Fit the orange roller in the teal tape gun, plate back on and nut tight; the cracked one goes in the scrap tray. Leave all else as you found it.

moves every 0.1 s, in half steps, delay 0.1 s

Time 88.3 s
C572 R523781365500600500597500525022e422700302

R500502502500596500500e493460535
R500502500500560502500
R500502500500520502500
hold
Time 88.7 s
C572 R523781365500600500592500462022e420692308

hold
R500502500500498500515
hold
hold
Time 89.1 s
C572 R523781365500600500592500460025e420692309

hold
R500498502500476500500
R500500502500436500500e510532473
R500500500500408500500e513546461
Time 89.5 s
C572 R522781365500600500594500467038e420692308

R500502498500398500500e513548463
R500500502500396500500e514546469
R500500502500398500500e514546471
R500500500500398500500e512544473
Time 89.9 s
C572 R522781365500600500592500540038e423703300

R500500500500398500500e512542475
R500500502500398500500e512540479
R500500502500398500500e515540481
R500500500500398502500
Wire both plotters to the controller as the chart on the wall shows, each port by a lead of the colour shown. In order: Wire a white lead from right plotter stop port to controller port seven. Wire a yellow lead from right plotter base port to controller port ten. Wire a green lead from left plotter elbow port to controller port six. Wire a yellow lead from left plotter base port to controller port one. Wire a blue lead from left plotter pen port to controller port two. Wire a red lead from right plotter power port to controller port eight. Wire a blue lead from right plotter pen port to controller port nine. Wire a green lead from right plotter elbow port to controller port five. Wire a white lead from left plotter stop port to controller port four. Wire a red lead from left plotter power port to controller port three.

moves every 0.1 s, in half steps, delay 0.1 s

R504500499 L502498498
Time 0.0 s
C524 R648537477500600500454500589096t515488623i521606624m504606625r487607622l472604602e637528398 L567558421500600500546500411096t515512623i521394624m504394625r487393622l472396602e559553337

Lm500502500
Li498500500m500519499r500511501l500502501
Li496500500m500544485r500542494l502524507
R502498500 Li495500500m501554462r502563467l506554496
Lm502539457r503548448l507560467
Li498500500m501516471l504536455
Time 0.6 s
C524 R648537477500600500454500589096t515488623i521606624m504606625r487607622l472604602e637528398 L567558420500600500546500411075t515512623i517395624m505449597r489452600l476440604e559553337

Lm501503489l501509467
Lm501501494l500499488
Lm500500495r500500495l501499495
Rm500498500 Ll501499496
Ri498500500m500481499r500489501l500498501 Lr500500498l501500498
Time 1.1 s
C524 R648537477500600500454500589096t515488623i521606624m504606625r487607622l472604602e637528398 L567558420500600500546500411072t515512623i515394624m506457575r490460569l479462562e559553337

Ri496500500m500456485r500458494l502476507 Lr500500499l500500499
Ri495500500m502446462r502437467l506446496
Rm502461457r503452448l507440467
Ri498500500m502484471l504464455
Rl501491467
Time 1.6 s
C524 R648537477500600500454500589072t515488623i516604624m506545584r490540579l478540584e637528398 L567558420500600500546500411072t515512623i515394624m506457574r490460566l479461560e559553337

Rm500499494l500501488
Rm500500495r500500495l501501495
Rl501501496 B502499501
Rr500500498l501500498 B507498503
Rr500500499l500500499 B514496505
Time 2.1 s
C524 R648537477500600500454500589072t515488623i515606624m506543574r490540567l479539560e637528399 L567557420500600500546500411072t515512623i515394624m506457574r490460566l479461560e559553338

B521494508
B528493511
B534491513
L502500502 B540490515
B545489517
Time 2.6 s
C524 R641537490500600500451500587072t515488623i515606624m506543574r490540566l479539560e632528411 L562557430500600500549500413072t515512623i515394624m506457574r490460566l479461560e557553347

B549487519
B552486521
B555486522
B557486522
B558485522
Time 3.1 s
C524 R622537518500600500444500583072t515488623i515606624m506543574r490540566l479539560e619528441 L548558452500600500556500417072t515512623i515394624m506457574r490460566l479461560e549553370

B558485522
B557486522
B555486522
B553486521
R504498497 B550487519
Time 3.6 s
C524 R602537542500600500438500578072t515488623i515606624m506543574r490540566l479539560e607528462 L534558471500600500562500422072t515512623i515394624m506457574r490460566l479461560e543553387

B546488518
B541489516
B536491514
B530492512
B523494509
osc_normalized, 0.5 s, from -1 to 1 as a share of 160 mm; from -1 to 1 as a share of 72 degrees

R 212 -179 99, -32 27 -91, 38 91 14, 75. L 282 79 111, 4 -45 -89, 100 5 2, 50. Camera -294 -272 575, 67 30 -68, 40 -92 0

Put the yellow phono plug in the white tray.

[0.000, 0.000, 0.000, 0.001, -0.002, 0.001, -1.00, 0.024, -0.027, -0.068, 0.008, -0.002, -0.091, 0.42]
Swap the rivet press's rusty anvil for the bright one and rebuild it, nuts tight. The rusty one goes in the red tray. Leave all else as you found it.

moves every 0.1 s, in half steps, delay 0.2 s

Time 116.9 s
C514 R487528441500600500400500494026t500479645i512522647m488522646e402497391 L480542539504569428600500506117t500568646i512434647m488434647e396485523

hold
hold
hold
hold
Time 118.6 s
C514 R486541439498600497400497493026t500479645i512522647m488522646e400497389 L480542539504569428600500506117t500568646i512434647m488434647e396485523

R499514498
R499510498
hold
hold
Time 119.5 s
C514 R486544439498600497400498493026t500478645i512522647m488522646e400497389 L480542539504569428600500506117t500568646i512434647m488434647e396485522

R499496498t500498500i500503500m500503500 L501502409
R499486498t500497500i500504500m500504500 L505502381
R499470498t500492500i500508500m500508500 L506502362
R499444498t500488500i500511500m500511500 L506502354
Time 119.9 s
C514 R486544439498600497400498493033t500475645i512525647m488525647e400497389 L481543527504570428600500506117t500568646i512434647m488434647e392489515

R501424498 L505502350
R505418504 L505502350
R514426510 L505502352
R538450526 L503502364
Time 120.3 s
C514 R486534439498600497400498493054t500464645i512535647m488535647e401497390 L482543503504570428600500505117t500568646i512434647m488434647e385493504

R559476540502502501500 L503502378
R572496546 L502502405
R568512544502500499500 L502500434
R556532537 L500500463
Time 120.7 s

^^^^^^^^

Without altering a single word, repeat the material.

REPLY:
Fit the orange roller in the teal tape gun, plate back on and nut tight; the cracked one goes in the scrap tray. Leave all else as you found it.

moves every 0.1 s, in half steps, delay 0.1 s

Time 88.3 s
C572 R523781365500600500597500525022e422700302

R500502502500596500500e493460535
R500502500500560502500
R500502500500520502500
hold
Time 88.7 s
C572 R523781365500600500592500462022e420692308

hold
R500502500500498500515
hold
hold
Time 89.1 s
C572 R523781365500600500592500460025e420692309

hold
R500498502500476500500
R500500502500436500500e510532473
R500500500500408500500e513546461
Time 89.5 s
C572 R522781365500600500594500467038e420692308

R500502498500398500500e513548463
R500500502500396500500e514546469
R500500502500398500500e514546471
R500500500500398500500e512544473
Time 89.9 s
C572 R522781365500600500592500540038e423703300

R500500500500398500500e512542475
R500500502500398500500e512540479
R500500502500398500500e515540481
R500500500500398502500
Wire both plotters to the controller as the chart on the wall shows, each port by a lead of the colour shown. In order: Wire a white lead from right plotter stop port to controller port seven. Wire a yellow lead from right plotter base port to controller port ten. Wire a green lead from left plotter elbow port to controller port six. Wire a yellow lead from left plotter base port to controller port one. Wire a blue lead from left plotter pen port to controller port two. Wire a red lead from right plotter power port to controller port eight. Wire a blue lead from right plotter pen port to controller port nine. Wire a green lead from right plotter elbow port to controller port five. Wire a white lead from left plotter stop port to controller port four. Wire a red lead from left plotter power port to controller port three.

moves every 0.1 s, in half steps, delay 0.1 s

R504500499 L502498498
Time 0.0 s
C524 R648537477500600500454500589096t515488623i521606624m504606625r487607622l472604602e637528398 L567558421500600500546500411096t515512623i521394624m504394625r487393622l472396602e559553337

Lm500502500
Li498500500m500519499r500511501l500502501
Li496500500m500544485r500542494l502524507
R502498500 Li495500500m501554462r502563467l506554496
Lm502539457r503548448l507560467
Li498500500m501516471l504536455
Time 0.6 s
C524 R648537477500600500454500589096t515488623i521606624m504606625r487607622l472604602e637528398 L567558420500600500546500411075t515512623i517395624m505449597r489452600l476440604e559553337

Lm501503489l501509467
Lm501501494l500499488
Lm500500495r500500495l501499495
Rm500498500 Ll501499496
Ri498500500m500481499r500489501l500498501 Lr500500498l501500498
Time 1.1 s
C524 R648537477500600500454500589096t515488623i521606624m504606625r487607622l472604602e637528398 L567558420500600500546500411072t515512623i515394624m506457575r490460569l479462562e559553337

Ri496500500m500456485r500458494l502476507 Lr500500499l500500499
Ri495500500m502446462r502437467l506446496
Rm502461457r503452448l507440467
Ri498500500m502484471l504464455
Rl501491467
Time 1.6 s
C524 R648537477500600500454500589072t515488623i516604624m506545584r490540579l478540584e637528398 L567558420500600500546500411072t515512623i515394624m506457574r490460566l479461560e559553337

Rm500499494l500501488
Rm500500495r500500495l501501495
Rl501501496 B502499501
Rr500500498l501500498 B507498503
Rr500500499l500500499 B514496505
Time 2.1 s
C524 R648537477500600500454500589072t515488623i515606624m506543574r490540567l479539560e637528399 L567557420500600500546500411072t515512623i515394624m506457574r490460566l479461560e559553338

B521494508
B528493511
B534491513
L502500502 B540490515
B545489517
Time 2.6 s
C524 R641537490500600500451500587072t515488623i515606624m506543574r490540566l479539560e632528411 L562557430500600500549500413072t515512623i515394624m506457574r490460566l479461560e557553347

B549487519
B552486521
B555486522
B557486522
B558485522
Time 3.1 s
C524 R622537518500600500444500583072t515488623i515606624m506543574r490540566l479539560e619528441 L548558452500600500556500417072t515512623i515394624m506457574r490460566l479461560e549553370

B558485522
B557486522
B555486522
B553486521
R504498497 B550487519
Time 3.6 s
C524 R602537542500600500438500578072t515488623i515606624m506543574r490540566l479539560e607528462 L534558471500600500562500422072t515512623i515394624m506457574r490460566l479461560e543553387

B546488518
B541489516
B536491514
B530492512
B523494509
osc_normalized, 0.5 s, from -1 to 1 as a share of 160 mm; from -1 to 1 as a share of 72 degrees

R 212 -179 99, -32 27 -91, 38 91 14, 75. L 282 79 111, 4 -45 -89, 100 5 2, 50. Camera -294 -272 575, 67 30 -68, 40 -92 0

Put the yellow phono plug in the white tray.

[0.000, 0.000, 0.000, 0.001, -0.002, 0.001, -1.00, 0.024, -0.027, -0.068, 0.008, -0.002, -0.091, 0.42]
Swap the rivet press's rusty anvil for the bright one and rebuild it, nuts tight. The rusty one goes in the red tray. Leave all else as you found it.

moves every 0.1 s, in half steps, delay 0.2 s

Time 116.9 s
C514 R487528441500600500400500494026t500479645i512522647m488522646e402497391 L480542539504569428600500506117t500568646i512434647m488434647e396485523

hold
hold
hold
hold
Time 118.6 s
C514 R486541439498600497400497493026t500479645i512522647m488522646e400497389 L480542539504569428600500506117t500568646i512434647m488434647e396485523

R499514498
R499510498
hold
hold
Time 119.5 s
C514 R486544439498600497400498493026t500478645i512522647m488522646e400497389 L480542539504569428600500506117t500568646i512434647m488434647e396485522

R499496498t500498500i500503500m500503500 L501502409
R499486498t500497500i500504500m500504500 L505502381
R499470498t500492500i500508500m500508500 L506502362
R499444498t500488500i500511500m500511500 L506502354
Time 119.9 s
C514 R486544439498600497400498493033t500475645i512525647m488525647e400497389 L481543527504570428600500506117t500568646i512434647m488434647e392489515

R501424498 L505502350
R505418504 L505502350
R514426510 L505502352
R538450526 L503502364
Time 120.3 s
C514 R486534439498600497400498493054t500464645i512535647m488535647e401497390 L482543503504570428600500505117t500568646i512434647m488434647e385493504

R559476540502502501500 L503502378
R572496546 L502502405
R568512544502500499500 L502500434
R556532537 L500500463
Time 120.7 s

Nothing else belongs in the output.